Customer data is the key to creating individual customer profiles. From there, Three can offer its customers a personalized and seamless journey through its UK website, including highly relevant offers and content. In addition, geo-location data means each page can display location-relevant information and advice on networks.
This approach is paying dividends; it’s likely no coincidence that the company has the highest Net Promoter Score in the industry at +17.
Customers expect top-notch experiences
There’s no turning back: Once customers have experienced good CX, they come to expect it all the time. As brands continue to invest in high levels of CX, consumers are increasingly coming to demand and expect better experiences.
According to Adobe research with Goldsmiths University, almost two-thirds of EMEA consumers said they felt more loyal to brands that tailor experiences to their interests and preferences. The research also found 50% said they would buy from a brand they had never used before if it promised a compelling user experience.
One-way organizations are answering the call for more engaging experiences is with artificial intelligence (AI). AI-powered “magic mirrors” that let customers “try on” clothes, for example, and product recommendations based on past purchases are well-known examples in the retail space. However, other industries are putting AI to work. For example, media provider Sky uses AI-driven insights to deliver ‘hyper-focused’ experiences to its more than 25 million customers across its digital channels. Rob McLaughlin, head of digital decisioning and analytics at Sky UK, says AI gives the company an opportunity to “surprise and delight customers with recommendations that are not only relevant, but wanted.”

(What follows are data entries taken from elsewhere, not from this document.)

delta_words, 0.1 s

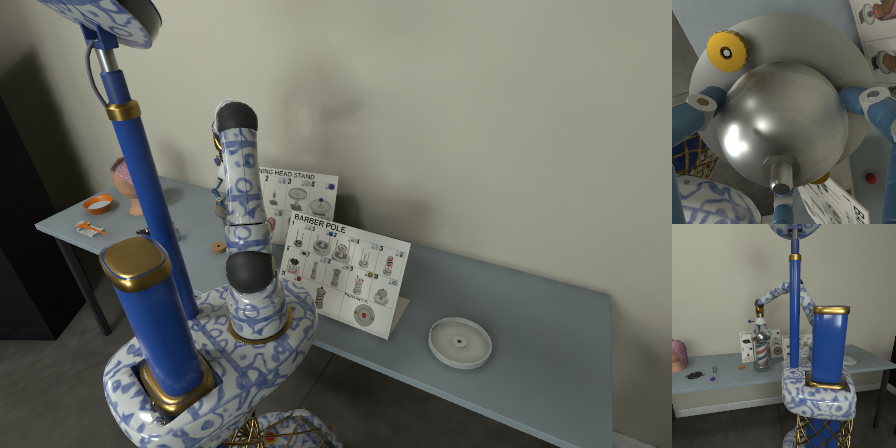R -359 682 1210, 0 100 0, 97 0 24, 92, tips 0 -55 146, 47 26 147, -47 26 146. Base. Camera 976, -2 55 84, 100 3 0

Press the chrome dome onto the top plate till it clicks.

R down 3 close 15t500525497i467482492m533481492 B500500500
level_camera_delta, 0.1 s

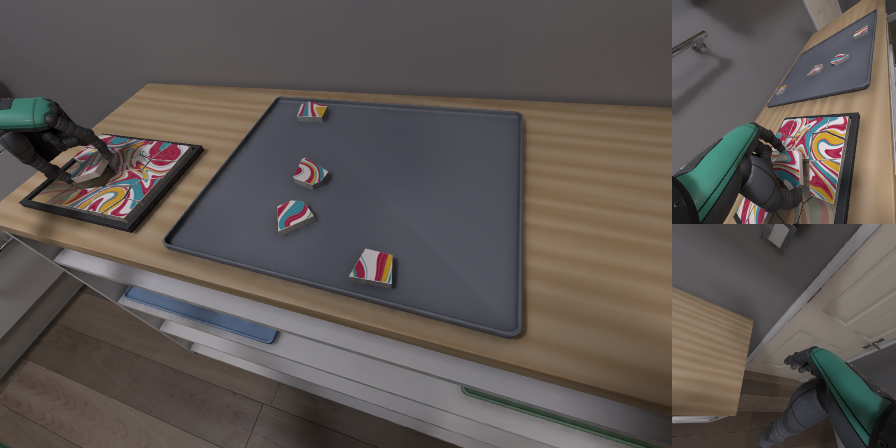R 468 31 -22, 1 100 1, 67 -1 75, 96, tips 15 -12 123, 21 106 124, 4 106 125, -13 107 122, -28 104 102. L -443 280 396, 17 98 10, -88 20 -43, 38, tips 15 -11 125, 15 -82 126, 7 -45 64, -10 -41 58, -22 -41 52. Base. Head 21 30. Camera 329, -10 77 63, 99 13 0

Sky UK also uses AI to personalize the customer experience in its contact centers. When a customer connects with the call center, the organization analyzes a variety of customer attributes, including what products customers own, where they live, where they are in the customer life cycle, and whether the previous engagement was successful. Based on this information, customers are connected with the best customer service representative to handle their issue.
“We’re actually using artificial intelligence to improve human interactions,” McLaughlin says.

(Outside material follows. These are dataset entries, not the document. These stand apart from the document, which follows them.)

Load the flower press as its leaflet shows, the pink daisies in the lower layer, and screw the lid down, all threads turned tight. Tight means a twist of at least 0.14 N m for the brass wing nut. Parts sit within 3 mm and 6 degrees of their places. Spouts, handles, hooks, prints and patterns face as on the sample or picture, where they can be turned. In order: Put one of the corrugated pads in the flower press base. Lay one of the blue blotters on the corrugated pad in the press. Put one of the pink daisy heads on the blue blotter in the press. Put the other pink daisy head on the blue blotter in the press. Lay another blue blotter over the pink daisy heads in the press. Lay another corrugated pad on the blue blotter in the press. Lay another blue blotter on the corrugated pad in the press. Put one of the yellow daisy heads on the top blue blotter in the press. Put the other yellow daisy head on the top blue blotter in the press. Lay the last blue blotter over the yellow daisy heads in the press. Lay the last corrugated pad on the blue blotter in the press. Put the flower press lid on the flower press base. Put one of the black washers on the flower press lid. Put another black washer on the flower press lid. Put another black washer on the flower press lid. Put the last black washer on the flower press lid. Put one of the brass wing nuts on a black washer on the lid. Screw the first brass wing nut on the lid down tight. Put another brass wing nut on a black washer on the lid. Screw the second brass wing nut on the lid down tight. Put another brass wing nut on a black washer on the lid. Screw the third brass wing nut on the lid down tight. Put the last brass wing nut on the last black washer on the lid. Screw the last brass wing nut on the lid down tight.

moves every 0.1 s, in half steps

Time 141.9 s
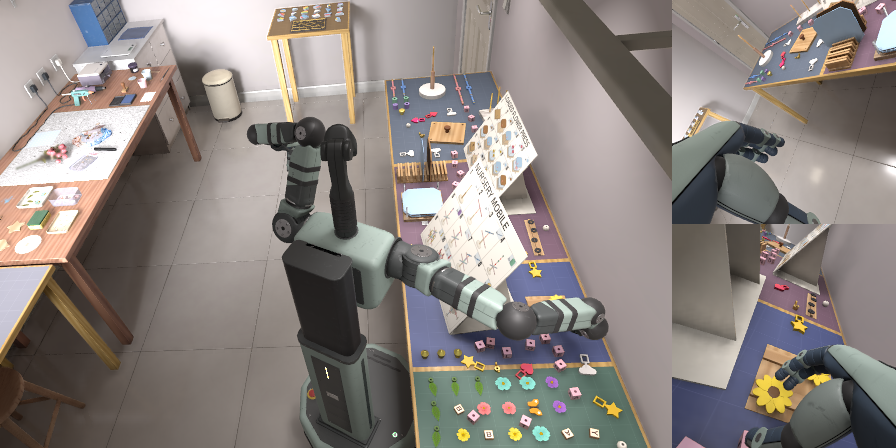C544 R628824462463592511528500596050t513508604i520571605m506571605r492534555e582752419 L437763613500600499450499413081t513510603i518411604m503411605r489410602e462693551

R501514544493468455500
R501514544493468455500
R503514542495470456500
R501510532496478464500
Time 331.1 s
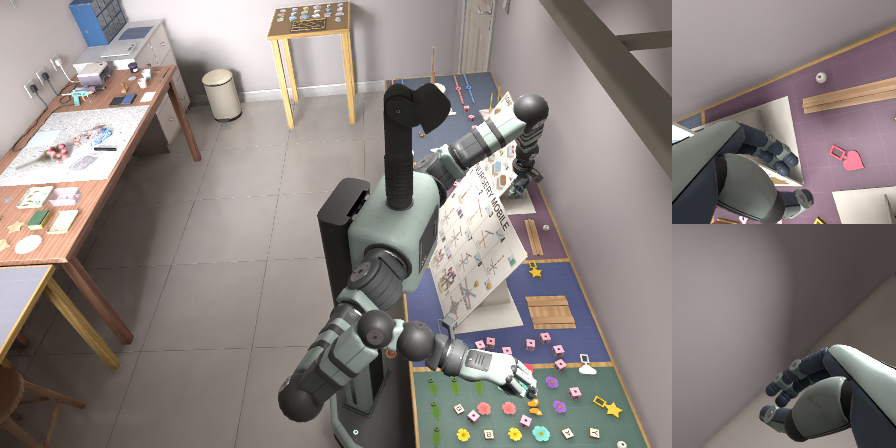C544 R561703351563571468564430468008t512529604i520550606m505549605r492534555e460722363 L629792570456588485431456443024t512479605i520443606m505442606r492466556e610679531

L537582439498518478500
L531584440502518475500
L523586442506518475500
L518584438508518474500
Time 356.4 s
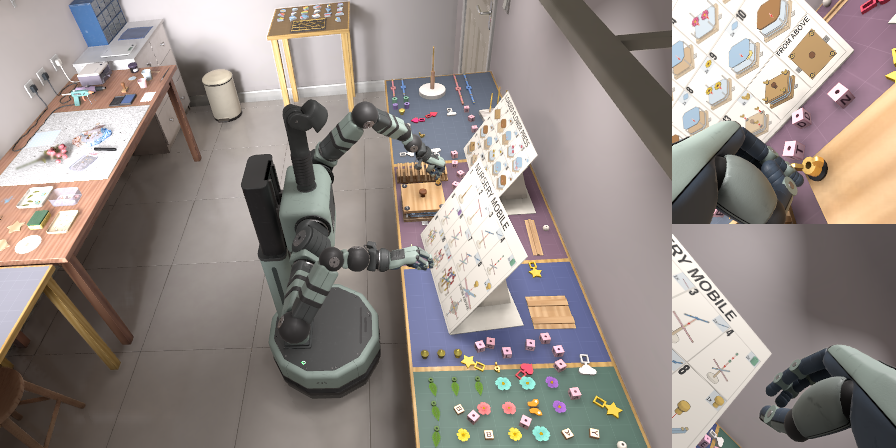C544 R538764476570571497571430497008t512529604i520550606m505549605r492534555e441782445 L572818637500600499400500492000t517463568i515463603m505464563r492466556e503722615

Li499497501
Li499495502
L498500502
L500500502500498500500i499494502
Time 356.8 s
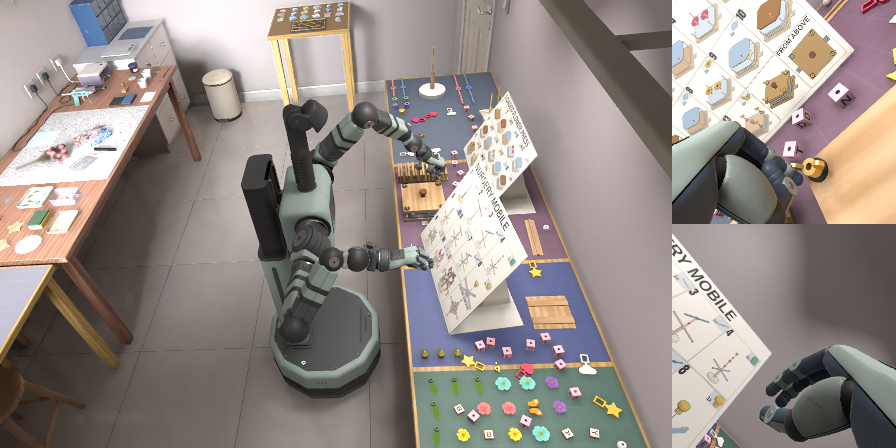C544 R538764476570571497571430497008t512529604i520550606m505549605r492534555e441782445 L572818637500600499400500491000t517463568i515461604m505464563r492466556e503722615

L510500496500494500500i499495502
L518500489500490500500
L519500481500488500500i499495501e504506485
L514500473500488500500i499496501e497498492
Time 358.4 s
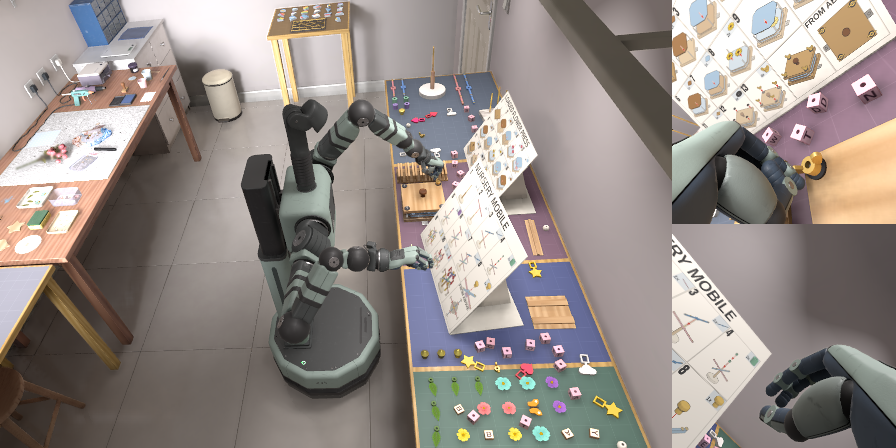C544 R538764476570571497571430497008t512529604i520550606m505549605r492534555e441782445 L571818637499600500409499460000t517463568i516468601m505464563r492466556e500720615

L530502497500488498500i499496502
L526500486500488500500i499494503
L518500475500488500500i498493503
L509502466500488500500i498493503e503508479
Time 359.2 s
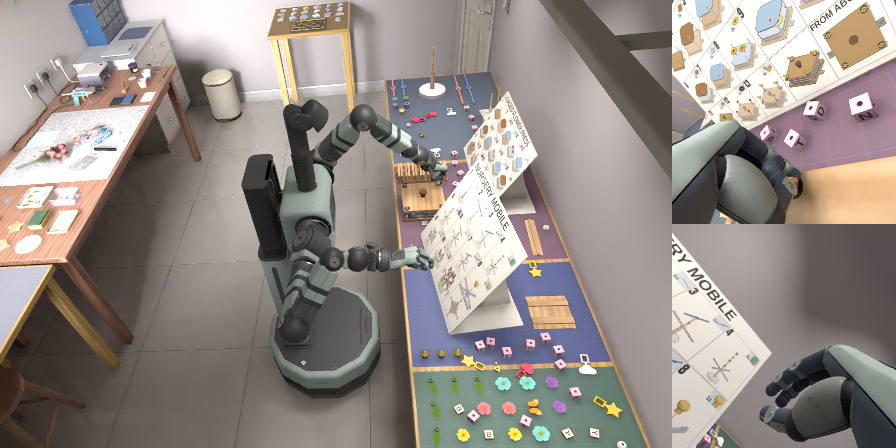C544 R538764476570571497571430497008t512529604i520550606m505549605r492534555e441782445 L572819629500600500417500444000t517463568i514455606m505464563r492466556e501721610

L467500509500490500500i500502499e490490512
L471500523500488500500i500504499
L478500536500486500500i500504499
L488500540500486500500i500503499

The rewards for great experiences are high but getting it wrong can be costly. A report by PwC found that while consumers worldwide will pay a premium for good experiences, a third will abandon a brand after just one bad experience.

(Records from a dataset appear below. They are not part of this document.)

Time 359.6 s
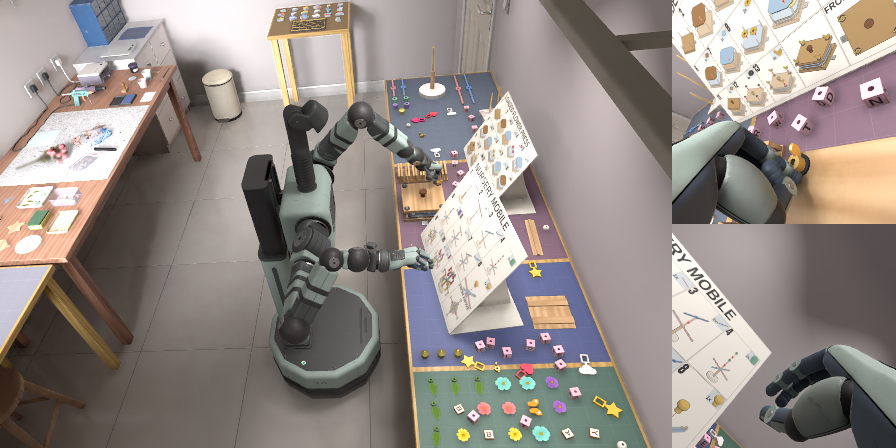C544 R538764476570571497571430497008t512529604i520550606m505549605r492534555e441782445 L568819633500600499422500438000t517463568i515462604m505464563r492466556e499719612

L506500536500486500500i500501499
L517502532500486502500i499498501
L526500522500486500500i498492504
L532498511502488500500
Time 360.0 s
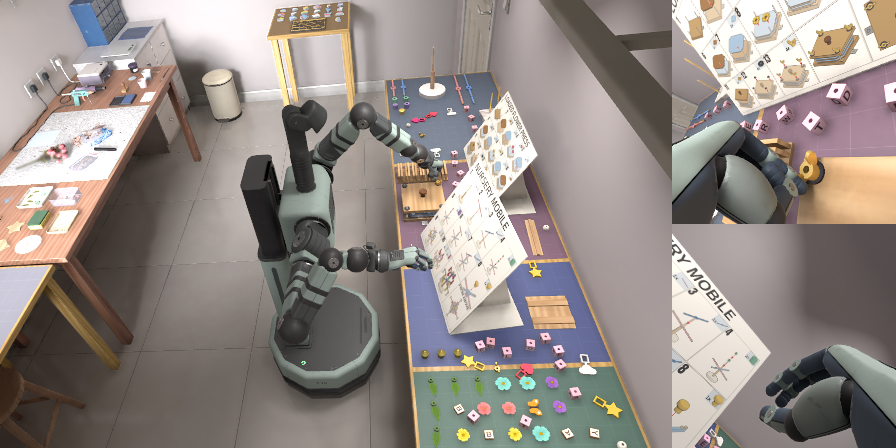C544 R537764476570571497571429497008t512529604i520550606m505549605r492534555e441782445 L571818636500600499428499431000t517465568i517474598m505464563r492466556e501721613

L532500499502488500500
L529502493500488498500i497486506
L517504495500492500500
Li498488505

Consumers expect respect for their privacy
While consumers are demanding more personalized, focused experiences, they are also growing more savvy about what powers them: personal data. They expect brands to respect privacy and practice the highest standards of data protection.
A report by Microsoft, based on a survey of U.K. and U.S. marketers, found that privacy is a major priority for the small group of brands it identified as “high performers. ” High performers hold and use more customer data, but they are also more likely to take privacy seriously with around half moving away from using cookies and tracking users.
This group was also more likely to be transparent about how they used personal data – and had rigorous safeguards in place to protect it. The challenge to brands that want to deliver superior experiences is to find a happy medium between innovation, personalization, and trust.
Bringing it all together
People are complex, and using blunt metrics to measure them is a practice that yields dull results, not the sharp focus brands need to navigate the 21st century. Identifying and understanding what’s important to customers through data is one of the key components to delivering better experiences. This will ensure an organization is always ready to identify new trends, understand customer preferences, and offers opportunities to build loyalty.